Many psalms celebrate the glory and majesty of the Creator, revealed in nature. All scenes, all living things exhibit his power and declare his glory. No one who joined in Psalm 8,19 , 29,65 , 89,96 , 104 could imagine that God would take pleasure in sexual promiscuity, drunkenness, infant sacrifice or emotional frenzy. He is high above all human imagination, clothed in majesty, light, and power; worship must be dignified, reverent, and exalted to be worthy of him.

In the psalms God is holy (seven times); so is his name (= character, six times), his temple, mountain, arm, city, heaven, throne, hill, and promise, and God swears by his holiness. Hence holiness alone is fitting for God's house (93:5); anyone who would stand in the holy place must have clean hands, a pure heartthe implications are fully analyzed in 24:3-6,15:1-5. This clearly reflects the teaching of the "Holiness Code" (Leviticus 17-26 ), with its theme "You shall be holy, for I the Lord your God am holy." The code expounded "holiness" in terms of love to God, the fellow Israelite, and the neighbor, shown in honesty, integrity, and charity. How seriously this demand was taken may be judged from the most searching confession ever penned (Psalm 51 ), and the moving testimonies to God's forgiveness (103:8-14, five times).

In the psalms cries for righteousness are heard repeatedly, sometimes impatiently, demanding that God will arise, wake up, stir himself to intervene within his world. Even when her prophets were silent, Judah's worship effectively kept alive the hope of a world governed by her righteous king.

With this conception arose a wholly new evaluation of the Divine King's law (mentioned thirty-four times, with varied synonyms almost two hundred times, in AV/KJV), as the rule of life and of society. This idea was to dominate Jewish thought for centuries. Though "the law" had come from Moses, from Joshua to the eve of the exile (Jeremiah, and the historian of 1-2Kings) no prophet appealed to its authority. In the Psalter and afterwards the law becomes Judah's chief source of the knowledge of God.

The King's Law . The ground of the Ten Commandments (Exodus 20:1-17; Deuteronomy 5:6-21 ) is what God has already done for Israel. The first commandment asserts God's supremacy, forbidding worship of other gods; the second, his spirituality. The third safeguards the oath in court and marketplace; the fourth asserts God's claim on human time, with humanitarian overtones. The fifth protects the order of primitive society; the sixth, seventh, and eighth, the sanctity of life, marriage, and property (on which life might depend). The ninth commandment protects an individual's good name, and the tenth forbids undisciplined desire.

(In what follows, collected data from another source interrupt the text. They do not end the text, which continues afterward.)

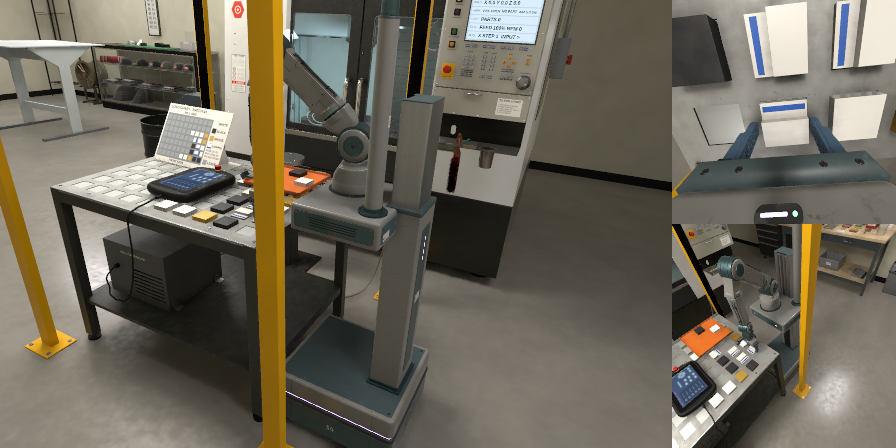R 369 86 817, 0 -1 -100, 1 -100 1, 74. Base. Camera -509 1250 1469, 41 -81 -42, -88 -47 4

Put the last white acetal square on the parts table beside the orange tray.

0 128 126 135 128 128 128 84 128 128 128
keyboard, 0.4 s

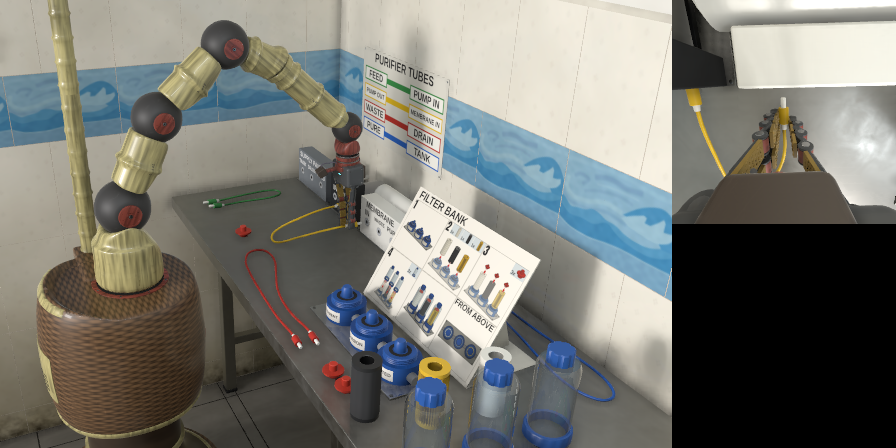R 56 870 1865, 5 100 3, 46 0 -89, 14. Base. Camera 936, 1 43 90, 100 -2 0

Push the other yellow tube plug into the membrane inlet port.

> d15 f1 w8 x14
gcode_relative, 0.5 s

The Book of the Covenant (Exodus 20:22-23:19 ) presupposes a simple agricultural background; vengeful impulses of primitive society are here moderated by a sense of proportion and justice. The eye-for-eye rule was originally a limitation on unmeasured retribution. The book tolerates slavery but civilizes it; kidnapping slaves deserves death, and so do sorcery, idolatry, and bestiality. Compensation for neglected dangerous animals or buildings depends on circumstances, and restitution for theft is controlled. Seduction involves marriage and dowry. Oppression of widows, orphans, and foreigners and perversion of justice are strictly forbidden. Moderation, equity, and philanthropy, reinforced by religious reverence, are the Book's guiding principles: God defends justiceand is compassionate.

The Book of Deuteronomy stressed humanitarian concerns and an inward devotion to God. God is ever impartial, just, caring for the fatherless, the widow, and the alien: so must his people be. When slaves are freed, provision must be made for their immediate needs. Holiness, and lives worthy of sons of God, are required, from motives of gratitude and love toward God (6:5,20-25). Prostitution, child sacrifice, and divination are suppressed; the right to glean, to receive wages before evening, regular provision for the poor, and reverence for the aged, are all enacted. Animals share in such consideration (22:1-4). All punishments must be strictly limited (25:3). Law and ethics have here coalesced.

Old Testament ethics are admittedly unsystematic, and largely unreflective. Developing in each generation from Israel's growing understanding of God, its insights possess a universality, and authority, conferred by long experience. The moral principles are the conditions of individual and social welfare, not an arbitrary prize for being virtuous but as the natural consequence of obeying the inner laws of well-being implanted by Him who made us.

Intertestamental Influence . In the years before Jesus, foreign occupation narrowed and hardened moral attitudes. God's kingship fed nationalistic hopes of deliverance through Messiah; delight in God's law sank into rigid legalism, fostering self-righteousness or despair. The law was "hedged" with innumerable minor rules, to express the whole duty of man; enthusiasts (Hasidim, later Pharisees) defended it, devoted scribes expounded it, synagogues inculcated it, exaggerated claims held it to be "superior to prophecy, " "light and life of all, " and "eternal." Essenes outdid Pharisees in strictness, discouraging marriage, sharing possessions, and rejecting the temple. Covenanters at Qumran sought "absolute" holiness through monastic discipline, based on moral dualism (light/darkness, truth/falsehood).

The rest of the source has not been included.